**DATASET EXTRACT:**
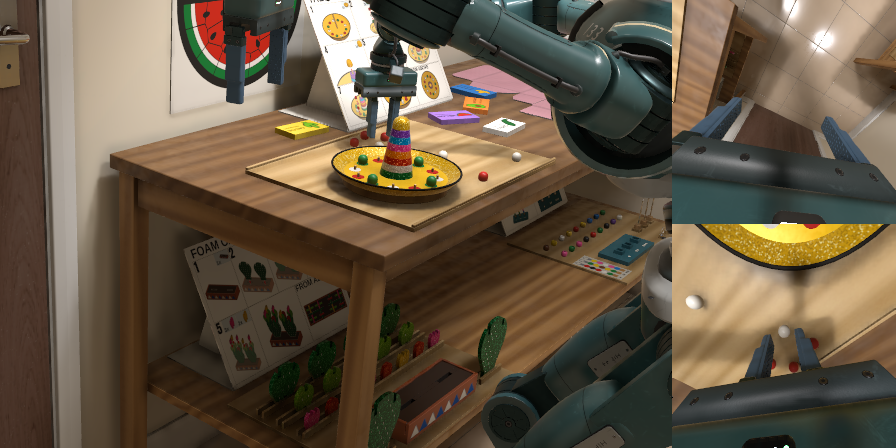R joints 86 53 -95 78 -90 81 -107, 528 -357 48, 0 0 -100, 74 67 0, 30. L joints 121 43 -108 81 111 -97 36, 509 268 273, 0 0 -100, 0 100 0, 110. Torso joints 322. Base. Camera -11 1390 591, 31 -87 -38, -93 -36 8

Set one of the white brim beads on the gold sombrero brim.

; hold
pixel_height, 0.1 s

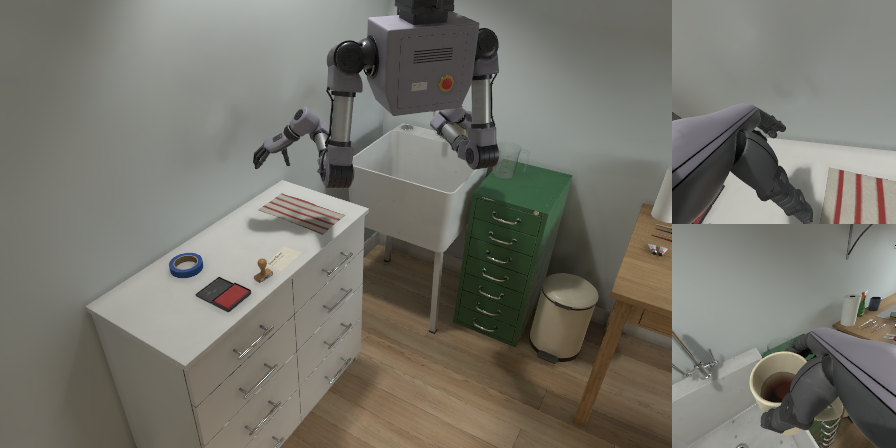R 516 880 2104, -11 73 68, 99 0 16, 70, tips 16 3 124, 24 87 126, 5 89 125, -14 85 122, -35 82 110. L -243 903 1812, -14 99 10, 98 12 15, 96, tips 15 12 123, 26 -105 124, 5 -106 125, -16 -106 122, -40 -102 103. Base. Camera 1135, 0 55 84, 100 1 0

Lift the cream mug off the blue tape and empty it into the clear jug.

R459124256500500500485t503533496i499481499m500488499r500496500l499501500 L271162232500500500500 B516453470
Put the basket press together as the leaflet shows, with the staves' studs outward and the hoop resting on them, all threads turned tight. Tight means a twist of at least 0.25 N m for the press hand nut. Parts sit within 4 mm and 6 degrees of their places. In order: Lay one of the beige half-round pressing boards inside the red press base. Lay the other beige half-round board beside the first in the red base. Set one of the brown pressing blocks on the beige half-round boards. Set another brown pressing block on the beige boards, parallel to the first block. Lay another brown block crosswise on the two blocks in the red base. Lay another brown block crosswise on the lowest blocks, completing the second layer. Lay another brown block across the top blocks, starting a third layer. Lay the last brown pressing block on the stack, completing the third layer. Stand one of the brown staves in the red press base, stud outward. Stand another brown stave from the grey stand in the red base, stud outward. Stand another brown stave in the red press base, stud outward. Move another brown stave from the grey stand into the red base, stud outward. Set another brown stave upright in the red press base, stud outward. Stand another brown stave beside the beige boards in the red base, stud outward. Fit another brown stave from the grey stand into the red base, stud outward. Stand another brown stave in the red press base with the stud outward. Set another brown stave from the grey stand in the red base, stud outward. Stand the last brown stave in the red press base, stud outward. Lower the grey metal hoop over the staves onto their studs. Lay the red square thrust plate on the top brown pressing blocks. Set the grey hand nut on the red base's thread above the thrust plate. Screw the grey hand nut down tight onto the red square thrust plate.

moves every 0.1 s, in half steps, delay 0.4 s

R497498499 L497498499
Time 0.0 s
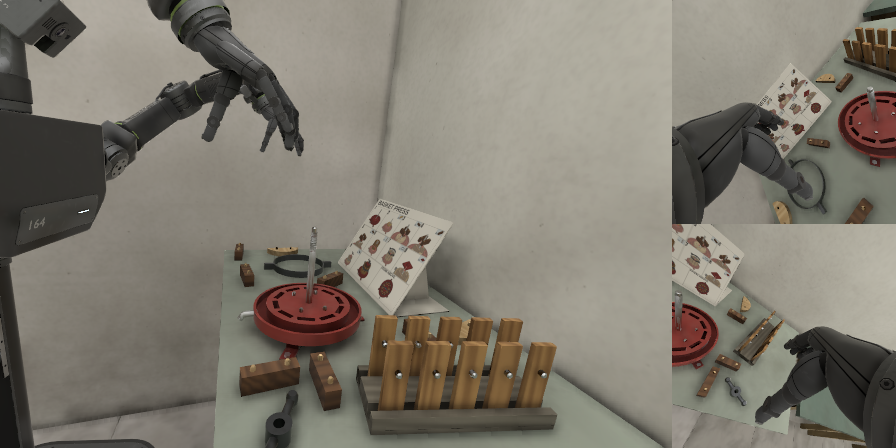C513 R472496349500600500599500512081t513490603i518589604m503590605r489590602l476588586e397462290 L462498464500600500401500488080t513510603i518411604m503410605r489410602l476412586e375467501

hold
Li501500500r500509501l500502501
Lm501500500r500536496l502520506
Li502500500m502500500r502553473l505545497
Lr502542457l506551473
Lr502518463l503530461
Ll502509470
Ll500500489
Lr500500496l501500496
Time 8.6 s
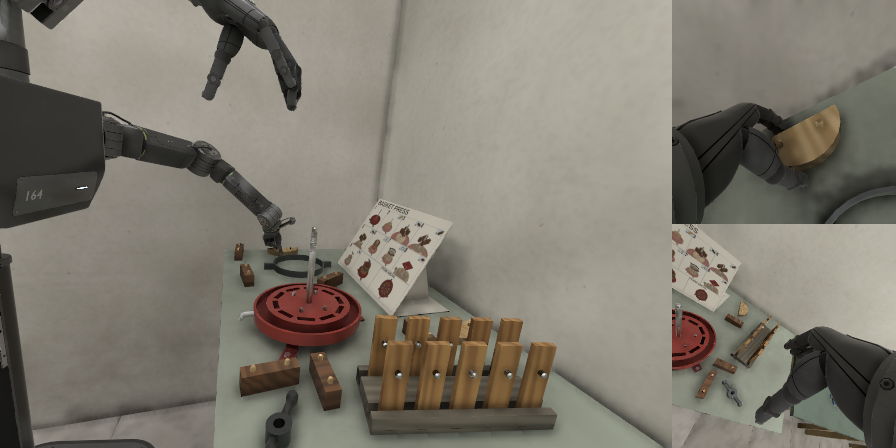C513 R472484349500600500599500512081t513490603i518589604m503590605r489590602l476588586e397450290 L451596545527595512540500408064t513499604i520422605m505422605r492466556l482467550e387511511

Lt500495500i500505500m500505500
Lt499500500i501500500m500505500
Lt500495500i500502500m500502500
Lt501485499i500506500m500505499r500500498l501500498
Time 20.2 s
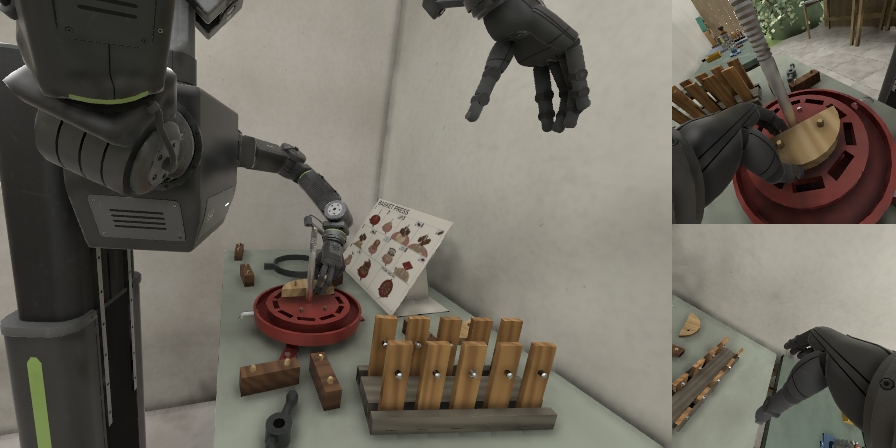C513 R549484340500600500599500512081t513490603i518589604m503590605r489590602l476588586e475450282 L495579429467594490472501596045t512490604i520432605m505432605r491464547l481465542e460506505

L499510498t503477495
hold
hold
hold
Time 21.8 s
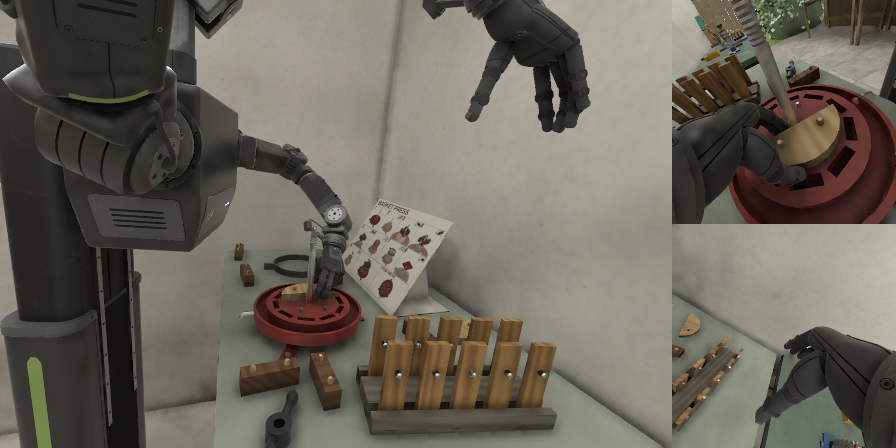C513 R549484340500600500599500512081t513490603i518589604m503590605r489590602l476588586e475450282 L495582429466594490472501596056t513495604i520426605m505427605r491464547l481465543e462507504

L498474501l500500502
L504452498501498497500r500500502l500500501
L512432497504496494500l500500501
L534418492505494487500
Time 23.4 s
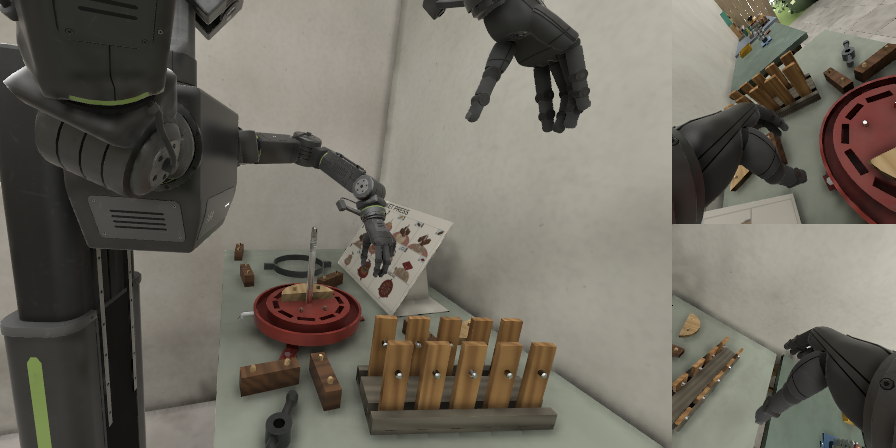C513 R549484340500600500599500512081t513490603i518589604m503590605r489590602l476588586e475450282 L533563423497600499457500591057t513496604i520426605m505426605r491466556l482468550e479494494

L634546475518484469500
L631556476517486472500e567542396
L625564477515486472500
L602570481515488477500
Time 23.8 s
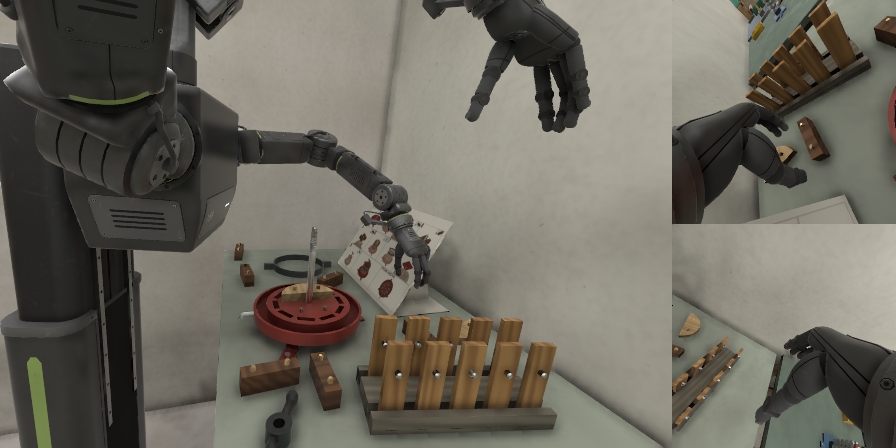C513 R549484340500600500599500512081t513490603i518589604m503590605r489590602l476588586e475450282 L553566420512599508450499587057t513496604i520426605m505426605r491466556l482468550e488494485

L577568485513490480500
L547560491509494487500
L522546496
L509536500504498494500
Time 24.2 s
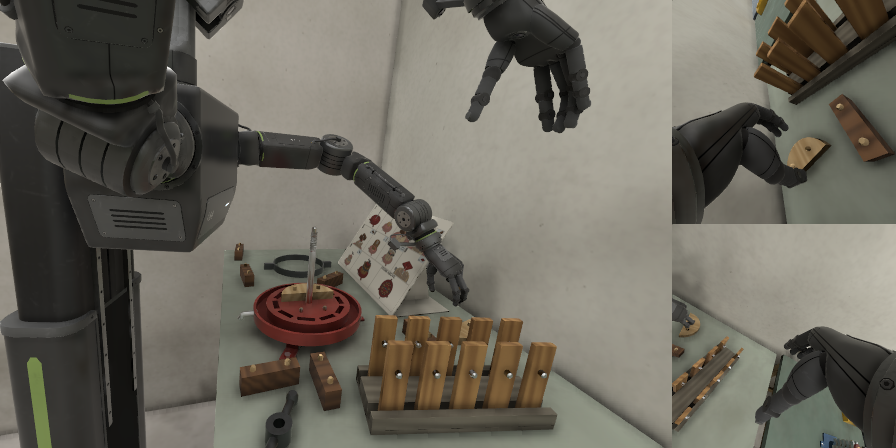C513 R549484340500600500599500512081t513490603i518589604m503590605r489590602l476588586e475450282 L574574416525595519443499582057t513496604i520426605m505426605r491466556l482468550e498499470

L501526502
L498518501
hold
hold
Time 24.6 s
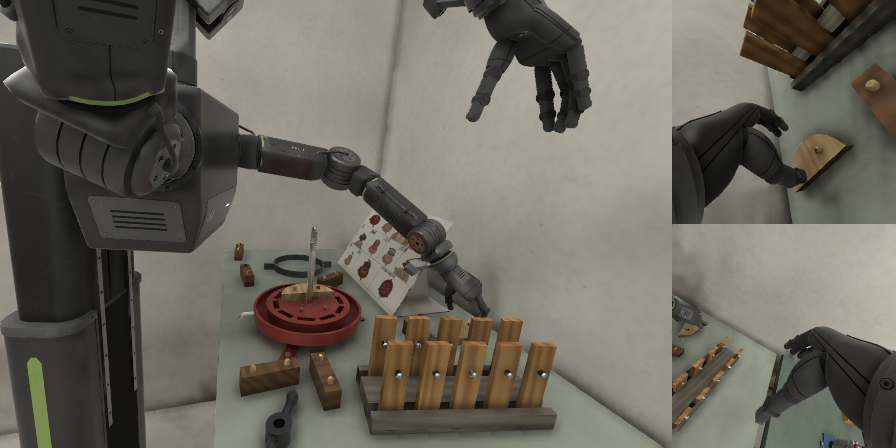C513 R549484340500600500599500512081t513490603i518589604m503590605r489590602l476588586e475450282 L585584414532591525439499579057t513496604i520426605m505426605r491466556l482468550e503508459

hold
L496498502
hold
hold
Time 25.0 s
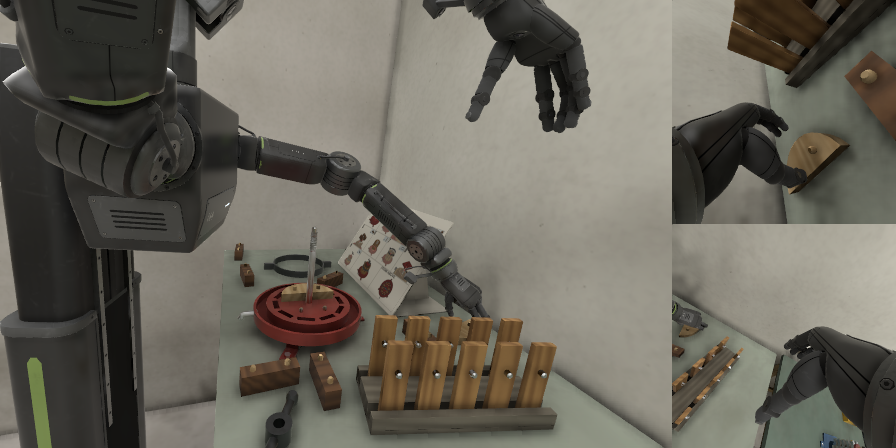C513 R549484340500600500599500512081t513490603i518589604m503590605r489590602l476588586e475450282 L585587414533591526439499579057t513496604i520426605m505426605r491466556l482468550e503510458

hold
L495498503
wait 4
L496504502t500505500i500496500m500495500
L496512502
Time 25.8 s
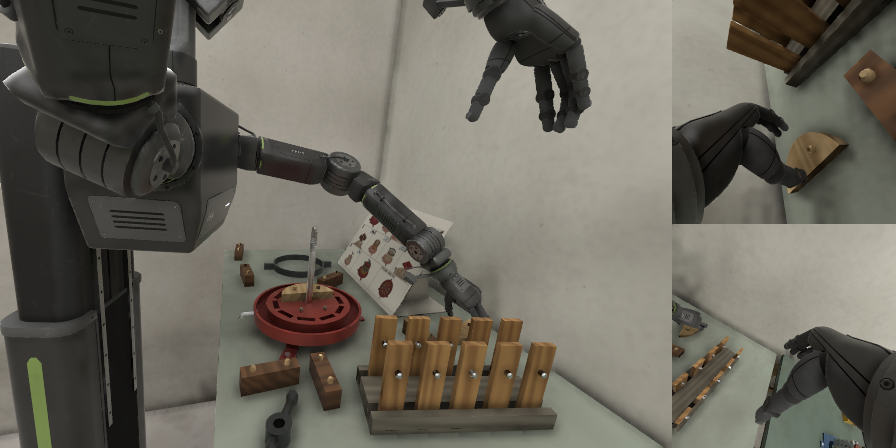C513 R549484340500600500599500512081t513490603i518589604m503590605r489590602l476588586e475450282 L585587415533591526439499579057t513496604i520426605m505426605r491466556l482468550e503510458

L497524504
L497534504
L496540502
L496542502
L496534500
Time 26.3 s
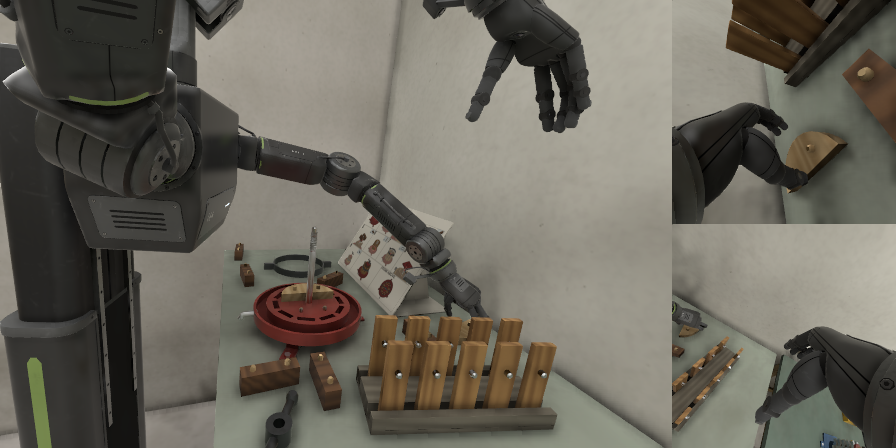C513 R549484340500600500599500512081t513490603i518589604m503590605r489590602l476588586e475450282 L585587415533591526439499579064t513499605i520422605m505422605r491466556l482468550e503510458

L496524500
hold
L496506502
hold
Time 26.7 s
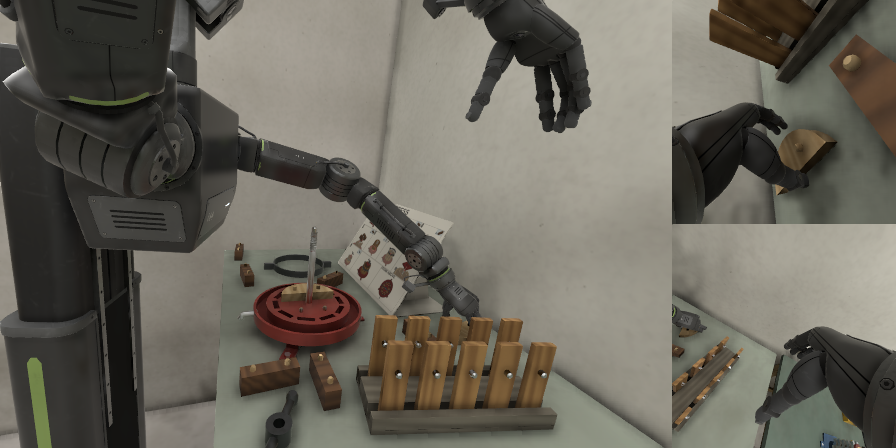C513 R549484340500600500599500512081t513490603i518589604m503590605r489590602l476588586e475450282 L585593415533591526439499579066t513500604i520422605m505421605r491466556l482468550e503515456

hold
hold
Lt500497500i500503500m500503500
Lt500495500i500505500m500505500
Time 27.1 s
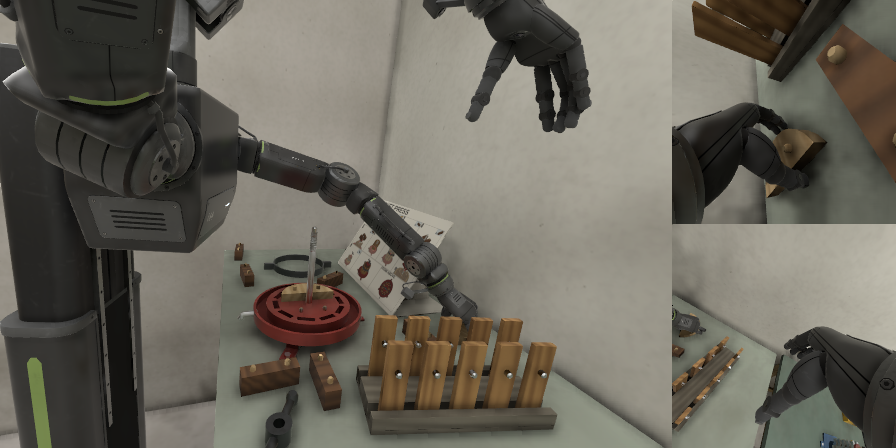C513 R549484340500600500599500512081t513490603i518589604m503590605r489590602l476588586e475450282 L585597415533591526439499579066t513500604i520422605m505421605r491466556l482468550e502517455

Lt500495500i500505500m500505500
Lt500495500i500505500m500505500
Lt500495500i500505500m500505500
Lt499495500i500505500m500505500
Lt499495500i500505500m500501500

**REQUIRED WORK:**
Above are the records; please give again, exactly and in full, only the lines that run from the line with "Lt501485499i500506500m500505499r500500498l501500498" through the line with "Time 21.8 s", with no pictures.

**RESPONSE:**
Lt501485499i500506500m500505499r500500498l501500498
Time 20.2 s
C513 R549484340500600500599500512081t513490603i518589604m503590605r489590602l476588586e475450282 L495579429467594490472501596045t512490604i520432605m505432605r491464547l481465542e460506505

L499510498t503477495
hold
hold
hold
Time 21.8 s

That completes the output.